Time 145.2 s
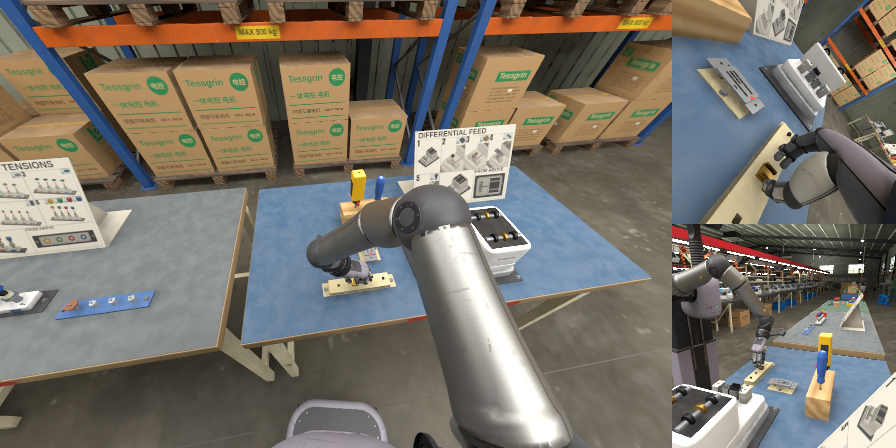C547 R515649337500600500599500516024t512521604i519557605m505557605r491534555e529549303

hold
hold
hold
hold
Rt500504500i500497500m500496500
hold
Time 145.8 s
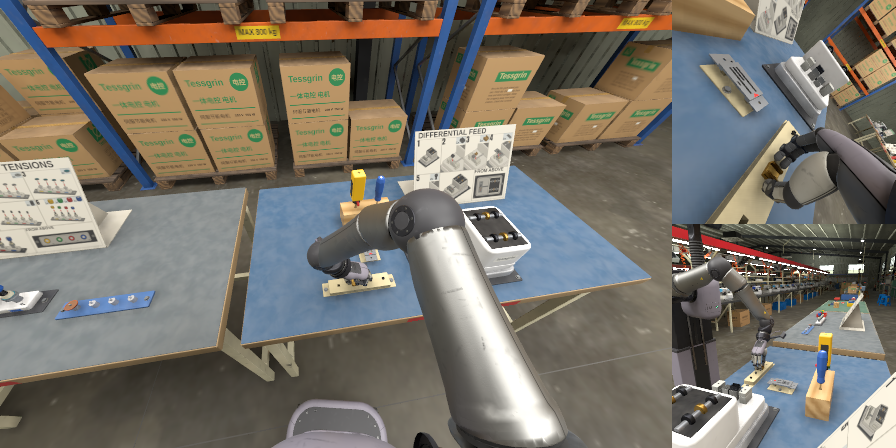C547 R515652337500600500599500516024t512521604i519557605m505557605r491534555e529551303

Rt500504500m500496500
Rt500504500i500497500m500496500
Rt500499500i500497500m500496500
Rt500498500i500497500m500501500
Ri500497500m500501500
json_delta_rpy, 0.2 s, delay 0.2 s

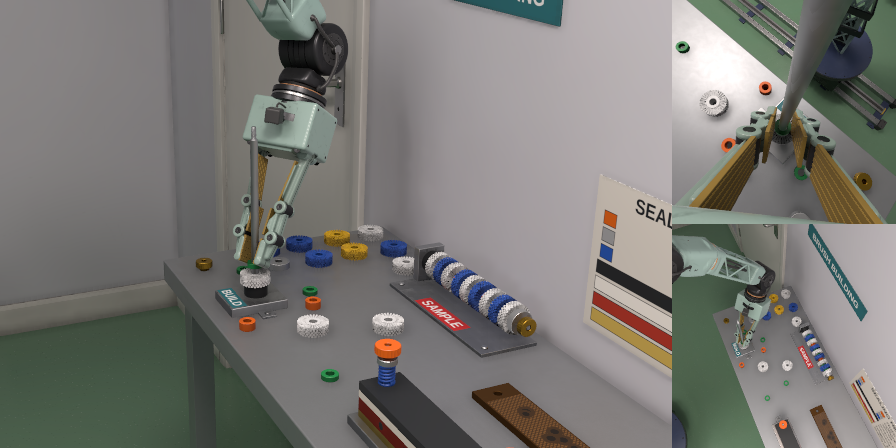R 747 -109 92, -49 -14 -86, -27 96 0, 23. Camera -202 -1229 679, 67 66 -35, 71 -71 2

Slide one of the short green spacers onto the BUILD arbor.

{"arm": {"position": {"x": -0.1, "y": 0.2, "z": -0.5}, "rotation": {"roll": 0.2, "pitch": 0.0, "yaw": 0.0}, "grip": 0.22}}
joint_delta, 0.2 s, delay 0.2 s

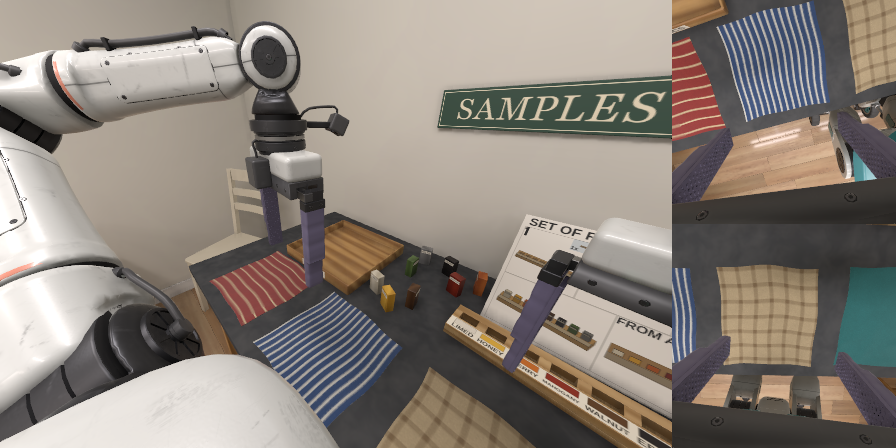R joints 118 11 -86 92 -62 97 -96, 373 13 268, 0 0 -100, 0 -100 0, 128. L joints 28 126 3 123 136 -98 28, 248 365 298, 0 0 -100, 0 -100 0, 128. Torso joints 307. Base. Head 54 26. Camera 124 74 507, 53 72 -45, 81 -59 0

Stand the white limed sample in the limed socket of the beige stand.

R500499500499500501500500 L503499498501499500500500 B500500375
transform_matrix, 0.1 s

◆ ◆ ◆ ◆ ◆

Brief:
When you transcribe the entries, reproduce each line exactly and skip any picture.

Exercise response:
Time 145.2 s
C547 R515649337500600500599500516024t512521604i519557605m505557605r491534555e529549303

hold
hold
hold
hold
Rt500504500i500497500m500496500
hold
Time 145.8 s
C547 R515652337500600500599500516024t512521604i519557605m505557605r491534555e529551303

Rt500504500m500496500
Rt500504500i500497500m500496500
Rt500499500i500497500m500496500
Rt500498500i500497500m500501500
Ri500497500m500501500
json_delta_rpy, 0.2 s, delay 0.2 s

R 747 -109 92, -49 -14 -86, -27 96 0, 23. Camera -202 -1229 679, 67 66 -35, 71 -71 2

Slide one of the short green spacers onto the BUILD arbor.

{"arm": {"position": {"x": -0.1, "y": 0.2, "z": -0.5}, "rotation": {"roll": 0.2, "pitch": 0.0, "yaw": 0.0}, "grip": 0.22}}
joint_delta, 0.2 s, delay 0.2 s

R joints 118 11 -86 92 -62 97 -96, 373 13 268, 0 0 -100, 0 -100 0, 128. L joints 28 126 3 123 136 -98 28, 248 365 298, 0 0 -100, 0 -100 0, 128. Torso joints 307. Base. Head 54 26. Camera 124 74 507, 53 72 -45, 81 -59 0

Stand the white limed sample in the limed socket of the beige stand.

R500499500499500501500500 L503499498501499500500500 B500500375
transform_matrix, 0.1 s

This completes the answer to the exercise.